Верхний ярус был разделен на множество комнатушек, соединенных друг с другом. Дважды я видел в раскрытые окна море и раз — дорогу, по которой мы приехали. В одной из комнат обнаружилась еще одна лестница, каменная. Она привела нас в единственную каморку под крышей.
Я вошел в нее первым. Пеллеасу не по вкусу были мои поиски, и если он все-таки шел следом, то лишь из страха остаться одному.
Сперва я подумал, что сидящий в кресле у окна мертв — может быть, умер только что, сегодня, час назад. Однако, когда я переступил порог, он повернул голову, и стало ясно, что он спал. Судя по виду, он проспал не один год.
Его белые, тонкие, как паутина, волосы висели клоками, иссохшие руки были сложены на груди, и я видел желтые, непомерно отросшие ногти. Лицо казалось лицом покойника — серое, в коричневых пятнах, лысину как будто проела моль. Запавшие, с красными веками глаза слезились.
С этим жалким обликом никак не вязалось его одеяние — богатое, бархатное, расшитое замысловатыми знаками золотой и серебряной нитью. Правда, висело оно на нем, как саван.
Он ничуть не удивился, и я видел, что это не притворство.
— Итак, — произнес он несколько мгновений спустя.
Пеллеас потянул меня за рукав.
— Я – Мерлин.
(Я нарочно назвался тем именем, под которым меня знали родичи моей матери.)
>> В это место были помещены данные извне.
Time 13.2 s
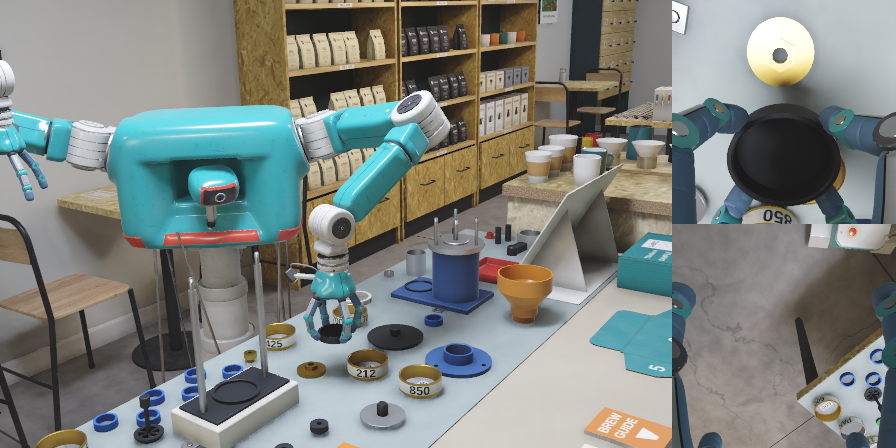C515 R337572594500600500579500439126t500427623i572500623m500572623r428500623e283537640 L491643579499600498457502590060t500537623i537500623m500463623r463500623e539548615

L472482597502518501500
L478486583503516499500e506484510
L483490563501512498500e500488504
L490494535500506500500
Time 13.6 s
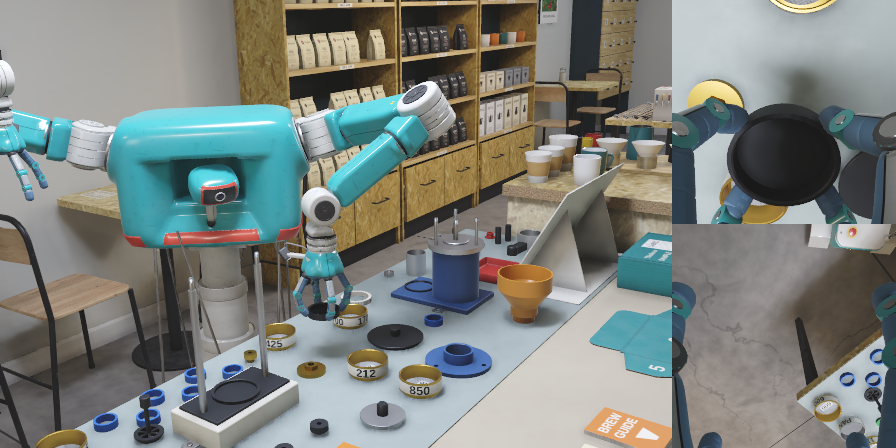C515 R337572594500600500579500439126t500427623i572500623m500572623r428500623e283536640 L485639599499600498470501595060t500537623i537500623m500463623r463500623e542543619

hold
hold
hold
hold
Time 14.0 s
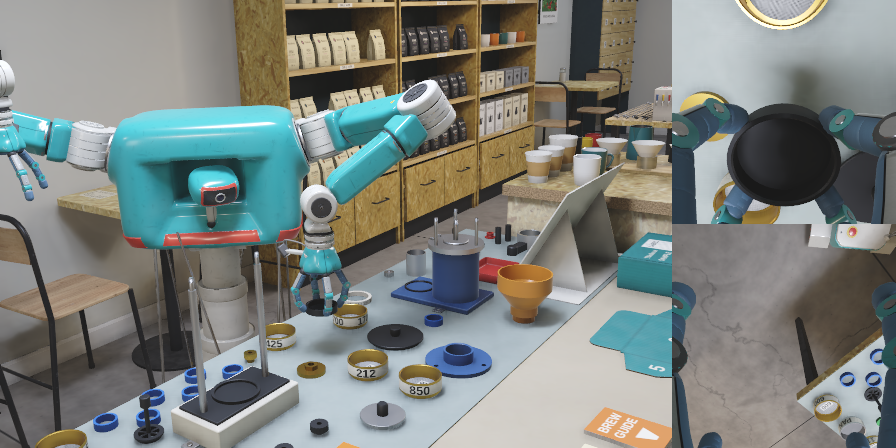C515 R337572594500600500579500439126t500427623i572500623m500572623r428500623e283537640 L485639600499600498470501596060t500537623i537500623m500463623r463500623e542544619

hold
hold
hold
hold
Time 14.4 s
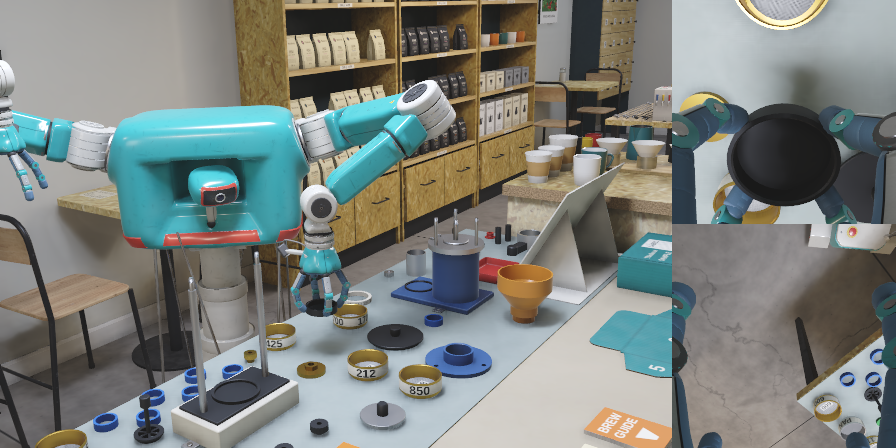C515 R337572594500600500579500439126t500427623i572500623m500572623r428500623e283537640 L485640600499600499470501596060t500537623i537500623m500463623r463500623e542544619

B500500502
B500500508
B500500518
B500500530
Он не подал виду, что оно ему знакомо, просто спросил:
— Зачем ты здесь?
— Я искал тебя.
— Ты нашел. — Он положил руки на колени. Они мелко подрагивали.
Да, я нашел его и теперь не знал, о чем говорить.
— Что дальше, Мерлин? — спросил он, чуть помолчав. Глаза он не поднял. — Убьешь меня?
— За что? Я не желаю тебе зла.
— А что? — выговорил несчастный. — Смерть — единственное, что мне осталось, и я ее заслужил.
— Не мое дело — отнимать у тебя жизнь, — сказал я.
— Конечно, конечно. Ты веришь в любовь, так ведь? Веришь в добро — в этого вашего нелепого Иисуса? — (Насмешка ранила больно, на миг мне показалась и впрямь нелепой моя вера.) — Ну?
— Да, верю.
— Тогда убей меня! — выкрикнул он, резко поворачиваясь ко мне. На губах его блестела слюна. — Убей прямо сейчас. Это и будет доброта.
— Может быть, — отвечал я, — но я не стану отнимать у тебя жизнь.
Он взглянул на меня мертвыми глазами.
— Как же нет, если я виновен в смерти твоего отца. — От его улыбки мне стало нехорошо. — Да, я убил Талиесина. Я, Аннуби, убил его.
Даже в тот миг, когда он произносил эти чудовищные слова, я ему не поверил. Да, он сгорал от ненависти, но не ко мне и не к моему отцу. Если б он мог убить, думаю, он скорее убил бы себя. Но он не мог, и это тоже его терзало. И все же он знал... да, он знал, кто убил Талиесина.
— Так ты Аннуби?
Я слышал о нем — не от матери, а от Аваллаха. В рассказах о погибшей Атлантиде фигурировал и царский провидец. С его слов я мог представить что угодно, только не эти живые мощи.